The feature builder applies a deduplication step by default (DEDUPLICATE_OVERLAPPING = True at the top of the cell). It collapses records that share (patient_id, category, code, effective_date, value, unit), keeping the first occurrence with its source_file provenance. Toggle it off if you specifically want raw counts.

Typical reduction: a 78,000-record master CSV from ~700 Epic documents drops to perhaps 3,000–6,000 deduplicated records - closer to the patient's actual distinct clinical history.
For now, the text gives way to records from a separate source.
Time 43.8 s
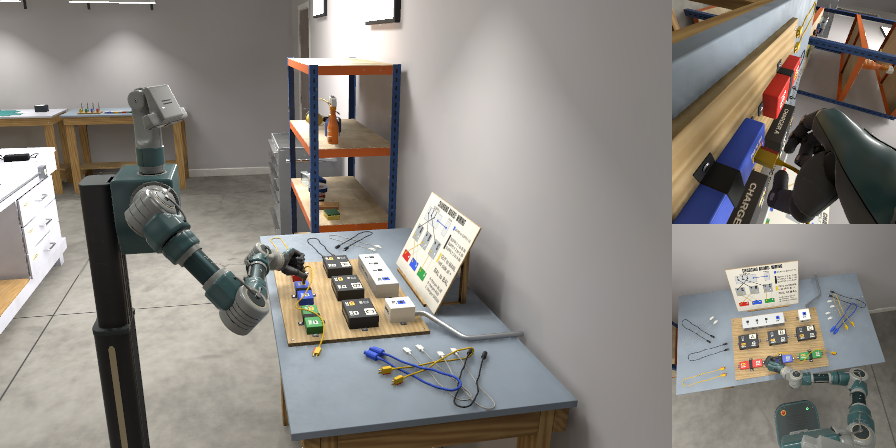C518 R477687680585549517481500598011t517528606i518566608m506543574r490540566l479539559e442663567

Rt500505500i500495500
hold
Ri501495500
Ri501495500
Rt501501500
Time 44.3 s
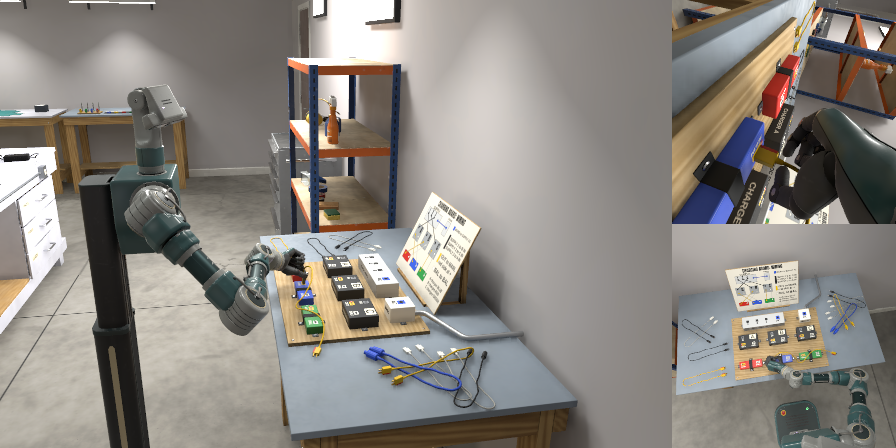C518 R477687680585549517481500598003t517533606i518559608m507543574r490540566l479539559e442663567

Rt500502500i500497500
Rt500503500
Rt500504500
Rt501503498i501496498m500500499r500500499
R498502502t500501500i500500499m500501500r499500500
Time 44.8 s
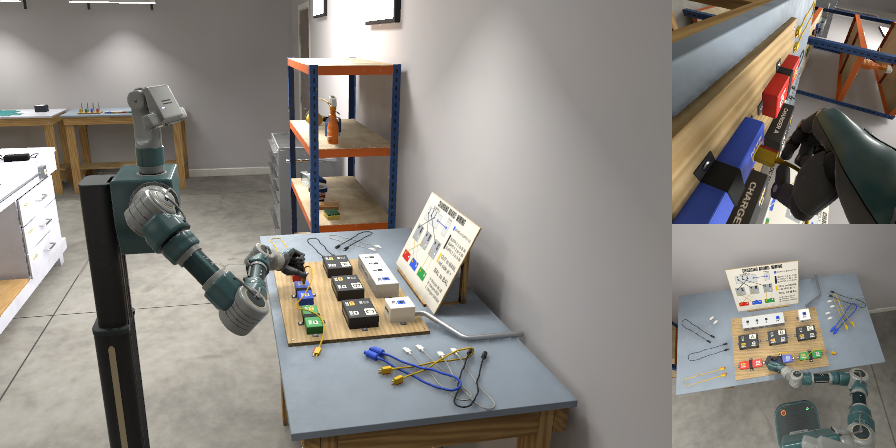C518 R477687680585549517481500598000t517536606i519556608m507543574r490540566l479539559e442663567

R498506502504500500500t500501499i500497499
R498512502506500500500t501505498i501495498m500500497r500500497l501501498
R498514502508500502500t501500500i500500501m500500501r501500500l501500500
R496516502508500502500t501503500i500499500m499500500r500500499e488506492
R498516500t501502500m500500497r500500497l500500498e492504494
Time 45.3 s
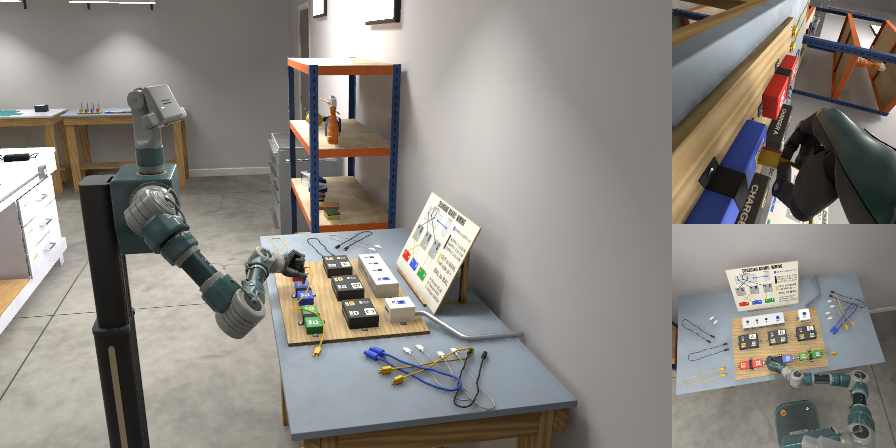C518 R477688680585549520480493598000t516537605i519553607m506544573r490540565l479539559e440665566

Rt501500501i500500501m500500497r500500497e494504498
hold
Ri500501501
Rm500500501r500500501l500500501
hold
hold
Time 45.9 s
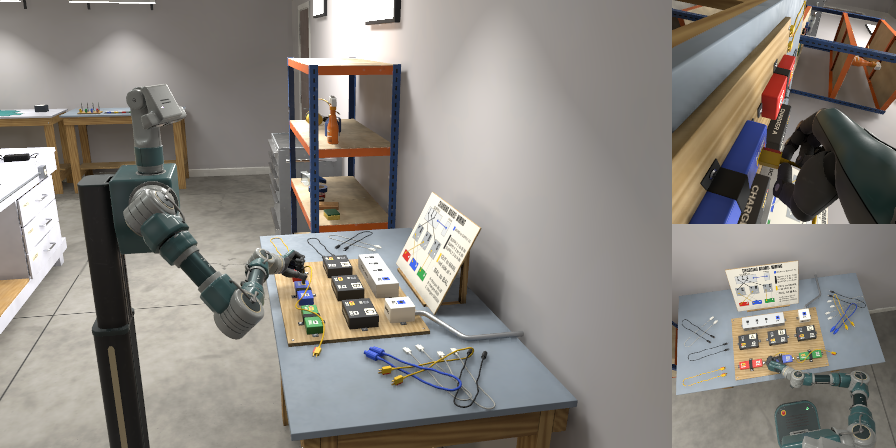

Why top-K, and why "by unique-patient count"

Two reasons for top-K:

  1. Interpretability. A model with 30 disease features and 30 drug features is something a researcher can read directly. A model with 5,000 sparse code columns is not.
  2. Sample-size realism. Patient-mediated cohorts are small. Throwing thousands of features at a 50-patient cohort is a recipe for overfit nonsense. Top-K forces you to engage with which codes actually appear in your data.

And selecting top-K by unique patient count rather than raw record count is the right choice because chronic conditions that appear in every export for one patient would otherwise crowd out diagnoses that are genuinely common across the cohort. A cohort of 50 patients in which 35 have diabetes is more interesting than one patient who has diabetes mentioned in 500 documents.

Bump K when your cohort is larger. Replace top-K with a code hierarchy (RxNorm ingredient classes, ATC groups, ICD-10 chapters, Mondo ancestors) when you have the time and the standards mappings.

What the feature matrix doesn't include

  • Temporal features. No "first event," "last event," "duration since first event." For longitudinal modeling, add these from patient_master.csv directly.
  • Survival outcomes. No event date, no follow-up duration. For time-to-event, build a separate outcomes frame.
  • Free-text features. The text column is ignored. Adding TF-IDF or embeddings is left as a downstream choice - patient-portal narratives are often boilerplate-heavy and benefit from cleaning before any NLP.

How the two outputs relate

The dashboard is for looking at the data. The feature matrix is for modeling the data. Most researchers use both: explore in the dashboard, hypothesize, then build a model against the feature matrix (or against custom features derived from the master CSV).

Both files reference the same patient_id values, so you can take an interesting cluster from the modeling side and filter the dashboard to those patients to read their actual records.

Bundling for handoff

After Stage 5, registry_forge_patient_bundle.zip packages all four output files:

registry_forge_patient_bundle.zip
├── patient_master.csv
├── patient_features.csv
├── dashboard.html
└── parse_log.csv

This is the natural unit of work - a single file you can email, attach to a JIRA ticket, or upload to a secure share. Each artifact is meaningful on its own; together they're a complete analytic data set.